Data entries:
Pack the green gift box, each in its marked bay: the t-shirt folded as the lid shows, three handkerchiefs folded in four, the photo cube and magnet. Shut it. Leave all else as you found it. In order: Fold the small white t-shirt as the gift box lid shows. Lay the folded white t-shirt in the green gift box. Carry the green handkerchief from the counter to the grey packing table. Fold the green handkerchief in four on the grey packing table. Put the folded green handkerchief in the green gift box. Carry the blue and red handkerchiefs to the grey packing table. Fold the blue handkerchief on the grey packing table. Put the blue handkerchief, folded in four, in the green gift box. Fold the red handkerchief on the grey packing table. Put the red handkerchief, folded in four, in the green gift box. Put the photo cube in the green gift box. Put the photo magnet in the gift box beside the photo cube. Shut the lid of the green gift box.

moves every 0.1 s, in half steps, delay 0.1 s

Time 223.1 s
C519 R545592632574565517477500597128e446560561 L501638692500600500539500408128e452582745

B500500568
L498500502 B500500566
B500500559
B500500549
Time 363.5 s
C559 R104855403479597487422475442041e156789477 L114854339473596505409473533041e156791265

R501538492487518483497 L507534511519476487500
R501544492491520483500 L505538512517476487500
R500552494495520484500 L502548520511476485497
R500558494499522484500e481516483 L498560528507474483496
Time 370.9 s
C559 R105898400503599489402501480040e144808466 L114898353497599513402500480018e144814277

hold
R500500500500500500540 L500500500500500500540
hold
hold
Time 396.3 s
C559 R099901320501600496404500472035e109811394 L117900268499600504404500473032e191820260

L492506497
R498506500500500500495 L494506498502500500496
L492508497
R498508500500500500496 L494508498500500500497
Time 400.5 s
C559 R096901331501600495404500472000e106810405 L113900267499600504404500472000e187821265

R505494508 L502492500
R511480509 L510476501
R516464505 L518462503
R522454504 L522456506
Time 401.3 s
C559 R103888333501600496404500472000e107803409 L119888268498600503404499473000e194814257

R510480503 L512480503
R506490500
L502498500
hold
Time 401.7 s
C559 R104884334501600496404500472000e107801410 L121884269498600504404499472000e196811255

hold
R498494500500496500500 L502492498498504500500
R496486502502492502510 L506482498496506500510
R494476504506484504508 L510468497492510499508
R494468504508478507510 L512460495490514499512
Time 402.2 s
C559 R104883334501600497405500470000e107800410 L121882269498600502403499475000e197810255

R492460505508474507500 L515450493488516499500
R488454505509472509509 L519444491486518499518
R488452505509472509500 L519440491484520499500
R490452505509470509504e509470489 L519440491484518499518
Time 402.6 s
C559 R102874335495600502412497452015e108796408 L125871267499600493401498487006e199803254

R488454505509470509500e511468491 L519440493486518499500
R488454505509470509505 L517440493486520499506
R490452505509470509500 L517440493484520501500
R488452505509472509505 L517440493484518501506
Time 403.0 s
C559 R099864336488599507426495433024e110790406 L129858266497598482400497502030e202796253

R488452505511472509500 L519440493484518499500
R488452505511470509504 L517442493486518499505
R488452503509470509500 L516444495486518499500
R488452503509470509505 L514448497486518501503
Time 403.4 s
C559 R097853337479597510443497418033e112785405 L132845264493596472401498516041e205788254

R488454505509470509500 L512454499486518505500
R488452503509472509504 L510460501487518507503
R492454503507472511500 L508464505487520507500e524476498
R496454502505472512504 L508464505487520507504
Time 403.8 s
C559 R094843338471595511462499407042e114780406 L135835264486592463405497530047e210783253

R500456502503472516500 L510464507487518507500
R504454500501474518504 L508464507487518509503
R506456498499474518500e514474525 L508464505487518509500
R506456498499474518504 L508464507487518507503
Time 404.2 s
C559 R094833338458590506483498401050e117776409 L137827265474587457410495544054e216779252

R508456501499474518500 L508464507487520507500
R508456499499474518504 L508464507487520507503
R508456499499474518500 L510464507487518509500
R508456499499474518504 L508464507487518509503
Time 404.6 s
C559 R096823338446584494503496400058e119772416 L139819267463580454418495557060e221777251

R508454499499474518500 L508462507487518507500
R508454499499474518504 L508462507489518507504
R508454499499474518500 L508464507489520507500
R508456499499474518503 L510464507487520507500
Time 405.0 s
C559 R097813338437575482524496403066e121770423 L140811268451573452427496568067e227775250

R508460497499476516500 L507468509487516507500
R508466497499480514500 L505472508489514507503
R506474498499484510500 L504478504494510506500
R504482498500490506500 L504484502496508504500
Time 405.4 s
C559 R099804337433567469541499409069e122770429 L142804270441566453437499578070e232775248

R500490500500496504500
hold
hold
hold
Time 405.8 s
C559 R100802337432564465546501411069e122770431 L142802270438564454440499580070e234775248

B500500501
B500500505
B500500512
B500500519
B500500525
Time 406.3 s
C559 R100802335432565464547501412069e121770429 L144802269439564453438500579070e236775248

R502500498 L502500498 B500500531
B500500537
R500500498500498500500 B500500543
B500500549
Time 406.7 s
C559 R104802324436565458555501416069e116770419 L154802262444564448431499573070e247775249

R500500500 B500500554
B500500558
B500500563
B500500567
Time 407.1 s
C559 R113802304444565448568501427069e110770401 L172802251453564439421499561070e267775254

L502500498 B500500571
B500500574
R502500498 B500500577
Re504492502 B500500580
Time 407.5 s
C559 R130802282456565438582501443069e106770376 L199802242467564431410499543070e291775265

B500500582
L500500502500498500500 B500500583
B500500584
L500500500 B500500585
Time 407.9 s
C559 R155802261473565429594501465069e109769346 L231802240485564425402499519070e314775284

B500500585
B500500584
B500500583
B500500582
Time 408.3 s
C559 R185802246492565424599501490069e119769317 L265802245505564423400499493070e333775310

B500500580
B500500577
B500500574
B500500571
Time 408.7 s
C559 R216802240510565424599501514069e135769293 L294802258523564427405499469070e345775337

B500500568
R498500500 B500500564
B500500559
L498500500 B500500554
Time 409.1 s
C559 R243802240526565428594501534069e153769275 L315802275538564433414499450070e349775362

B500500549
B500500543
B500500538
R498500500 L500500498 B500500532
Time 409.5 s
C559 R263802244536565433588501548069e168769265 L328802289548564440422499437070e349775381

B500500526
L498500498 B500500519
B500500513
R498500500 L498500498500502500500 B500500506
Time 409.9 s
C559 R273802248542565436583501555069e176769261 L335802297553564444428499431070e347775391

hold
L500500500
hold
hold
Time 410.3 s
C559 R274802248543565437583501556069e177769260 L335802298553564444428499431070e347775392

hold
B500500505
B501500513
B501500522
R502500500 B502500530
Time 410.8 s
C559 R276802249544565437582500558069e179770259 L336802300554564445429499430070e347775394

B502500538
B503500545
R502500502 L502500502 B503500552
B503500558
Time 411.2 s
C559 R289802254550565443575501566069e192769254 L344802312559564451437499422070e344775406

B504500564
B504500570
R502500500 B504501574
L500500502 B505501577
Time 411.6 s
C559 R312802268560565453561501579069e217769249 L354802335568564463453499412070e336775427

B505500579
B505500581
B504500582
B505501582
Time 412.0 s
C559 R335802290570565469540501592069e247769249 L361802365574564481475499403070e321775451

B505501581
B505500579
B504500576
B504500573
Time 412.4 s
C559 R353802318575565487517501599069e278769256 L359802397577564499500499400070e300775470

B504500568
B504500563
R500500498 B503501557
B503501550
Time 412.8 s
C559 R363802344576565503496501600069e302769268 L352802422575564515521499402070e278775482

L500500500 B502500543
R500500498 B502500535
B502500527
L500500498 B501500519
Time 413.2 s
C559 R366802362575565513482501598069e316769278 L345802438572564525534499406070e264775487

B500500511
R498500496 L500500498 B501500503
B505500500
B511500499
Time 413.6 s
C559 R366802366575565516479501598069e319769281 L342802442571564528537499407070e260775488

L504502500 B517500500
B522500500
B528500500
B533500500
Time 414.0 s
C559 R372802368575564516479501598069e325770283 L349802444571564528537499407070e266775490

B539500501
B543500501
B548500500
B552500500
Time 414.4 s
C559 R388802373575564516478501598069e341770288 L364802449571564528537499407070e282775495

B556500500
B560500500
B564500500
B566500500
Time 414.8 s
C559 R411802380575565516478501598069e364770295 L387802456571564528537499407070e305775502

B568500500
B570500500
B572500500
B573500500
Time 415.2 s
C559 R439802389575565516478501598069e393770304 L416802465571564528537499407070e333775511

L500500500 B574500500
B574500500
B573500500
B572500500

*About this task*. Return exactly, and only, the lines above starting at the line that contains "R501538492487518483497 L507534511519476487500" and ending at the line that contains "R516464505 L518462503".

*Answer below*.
R501538492487518483497 L507534511519476487500
R501544492491520483500 L505538512517476487500
R500552494495520484500 L502548520511476485497
R500558494499522484500e481516483 L498560528507474483496
Time 370.9 s
C559 R105898400503599489402501480040e144808466 L114898353497599513402500480018e144814277

hold
R500500500500500500540 L500500500500500500540
hold
hold
Time 396.3 s
C559 R099901320501600496404500472035e109811394 L117900268499600504404500473032e191820260

L492506497
R498506500500500500495 L494506498502500500496
L492508497
R498508500500500500496 L494508498500500500497
Time 400.5 s
C559 R096901331501600495404500472000e106810405 L113900267499600504404500472000e187821265

R505494508 L502492500
R511480509 L510476501
R516464505 L518462503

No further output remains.